Once I rectified that situation (manually installing the module using insmod instead of modprobe), the original problem seems to still be unchanged. Since you have to specify the full path of the module when you use insmod, I'm fairly certain that I was using the correct envy-installed kernel module and not the normal "restricted" module.

Thanks for trying though.

Revision history for this message
Alberto Milone (albertomilone) wrote :

Jeff: what do you mean by "broken installation"?

Also, if you can reproduce the problem, can you attach your /var/log/Xorg.0.log and /var/log/Xorg.0.log.old

Revision history for this message
Jeff Balderson (jbalders) wrote :

Alberto,

In this case EnvyNG yields a broken installation because when Compiz loads (i.e., it uses 3D effects), you get a white screen instead of the expected 3D effects.

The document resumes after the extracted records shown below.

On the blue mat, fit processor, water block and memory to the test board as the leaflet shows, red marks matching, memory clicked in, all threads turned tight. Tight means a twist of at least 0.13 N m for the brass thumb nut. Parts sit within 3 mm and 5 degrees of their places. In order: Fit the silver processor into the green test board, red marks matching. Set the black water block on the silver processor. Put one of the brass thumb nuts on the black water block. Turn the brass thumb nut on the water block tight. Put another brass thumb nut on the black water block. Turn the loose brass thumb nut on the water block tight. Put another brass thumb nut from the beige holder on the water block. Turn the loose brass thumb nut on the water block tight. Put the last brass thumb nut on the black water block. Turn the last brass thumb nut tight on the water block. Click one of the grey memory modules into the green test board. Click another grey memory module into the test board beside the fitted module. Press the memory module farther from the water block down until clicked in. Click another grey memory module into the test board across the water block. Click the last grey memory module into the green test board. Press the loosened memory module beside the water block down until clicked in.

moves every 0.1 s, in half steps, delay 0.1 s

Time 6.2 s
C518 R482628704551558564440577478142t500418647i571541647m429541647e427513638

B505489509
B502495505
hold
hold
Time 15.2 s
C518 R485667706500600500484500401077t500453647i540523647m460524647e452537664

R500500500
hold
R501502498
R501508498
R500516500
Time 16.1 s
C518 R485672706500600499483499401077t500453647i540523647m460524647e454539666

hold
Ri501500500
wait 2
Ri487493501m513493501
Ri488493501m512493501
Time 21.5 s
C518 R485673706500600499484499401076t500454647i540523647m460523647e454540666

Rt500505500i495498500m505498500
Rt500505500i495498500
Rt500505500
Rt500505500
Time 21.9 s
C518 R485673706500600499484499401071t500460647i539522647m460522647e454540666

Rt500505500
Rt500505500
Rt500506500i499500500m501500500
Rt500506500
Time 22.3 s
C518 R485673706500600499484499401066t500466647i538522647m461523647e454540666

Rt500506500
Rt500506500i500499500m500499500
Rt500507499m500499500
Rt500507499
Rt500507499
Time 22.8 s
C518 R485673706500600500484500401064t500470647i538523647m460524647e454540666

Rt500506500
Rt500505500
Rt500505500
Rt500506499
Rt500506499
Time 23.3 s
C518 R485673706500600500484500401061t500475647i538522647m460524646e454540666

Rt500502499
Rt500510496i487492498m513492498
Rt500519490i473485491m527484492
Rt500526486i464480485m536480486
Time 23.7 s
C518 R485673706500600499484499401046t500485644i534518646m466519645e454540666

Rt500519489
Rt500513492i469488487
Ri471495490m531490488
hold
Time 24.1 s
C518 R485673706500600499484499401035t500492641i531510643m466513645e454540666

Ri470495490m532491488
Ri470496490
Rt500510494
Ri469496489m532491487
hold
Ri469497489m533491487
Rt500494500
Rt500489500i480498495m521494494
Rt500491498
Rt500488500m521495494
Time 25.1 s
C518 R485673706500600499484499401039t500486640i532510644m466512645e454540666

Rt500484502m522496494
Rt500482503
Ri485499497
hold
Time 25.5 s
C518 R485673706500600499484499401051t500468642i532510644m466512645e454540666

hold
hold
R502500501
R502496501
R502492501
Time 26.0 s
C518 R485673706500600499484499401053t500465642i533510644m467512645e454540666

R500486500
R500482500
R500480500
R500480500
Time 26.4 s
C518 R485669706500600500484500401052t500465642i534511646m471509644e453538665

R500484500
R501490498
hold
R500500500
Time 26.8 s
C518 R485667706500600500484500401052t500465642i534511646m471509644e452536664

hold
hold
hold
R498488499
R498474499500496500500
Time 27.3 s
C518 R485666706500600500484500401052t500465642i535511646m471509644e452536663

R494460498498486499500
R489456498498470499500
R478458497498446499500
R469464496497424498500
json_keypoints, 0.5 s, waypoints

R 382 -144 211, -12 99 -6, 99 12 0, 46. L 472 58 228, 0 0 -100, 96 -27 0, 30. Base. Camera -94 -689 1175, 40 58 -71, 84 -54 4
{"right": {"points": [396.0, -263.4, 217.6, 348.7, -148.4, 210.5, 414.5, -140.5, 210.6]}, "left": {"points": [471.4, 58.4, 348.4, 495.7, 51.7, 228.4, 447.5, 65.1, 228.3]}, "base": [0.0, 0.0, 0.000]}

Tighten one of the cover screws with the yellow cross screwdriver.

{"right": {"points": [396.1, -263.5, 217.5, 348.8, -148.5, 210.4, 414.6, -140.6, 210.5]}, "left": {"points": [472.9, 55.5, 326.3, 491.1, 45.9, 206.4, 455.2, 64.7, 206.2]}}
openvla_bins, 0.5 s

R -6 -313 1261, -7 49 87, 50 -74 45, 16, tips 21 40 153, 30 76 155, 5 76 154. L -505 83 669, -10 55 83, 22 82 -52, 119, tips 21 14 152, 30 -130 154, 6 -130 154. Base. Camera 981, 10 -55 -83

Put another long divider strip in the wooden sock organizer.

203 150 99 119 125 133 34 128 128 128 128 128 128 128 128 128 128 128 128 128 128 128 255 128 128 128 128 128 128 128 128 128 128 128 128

After some digging, I found this to be because the fglrx kernel module isn't loading. The reason the kernel module isn't loading is because there's no device stanza in xorg.conf which contains "fglrx". If I manually "insmod /lib/modules/2.6.24-19-generic/IForgetTheExactPpathToTheEnvyNGVersionOf/fglrx.ko", I get 3D effects as expected. Note that I was careful to make sure that I wasn't loading a remnant of the older "Hardware Drivers" installed which is normally included in volatile/fglrx.ko.

I don't have this same problem with the "Hardware Drivers" method of getting 3D effects.

Unfortunately, my original problem is experienced with either the EnvyNG installed driver (I forget the exact version that ultimately got installed) or the "Hardware Drivers" installed driver. If I can find some time soon, I'll report it on the ATI bugtracker.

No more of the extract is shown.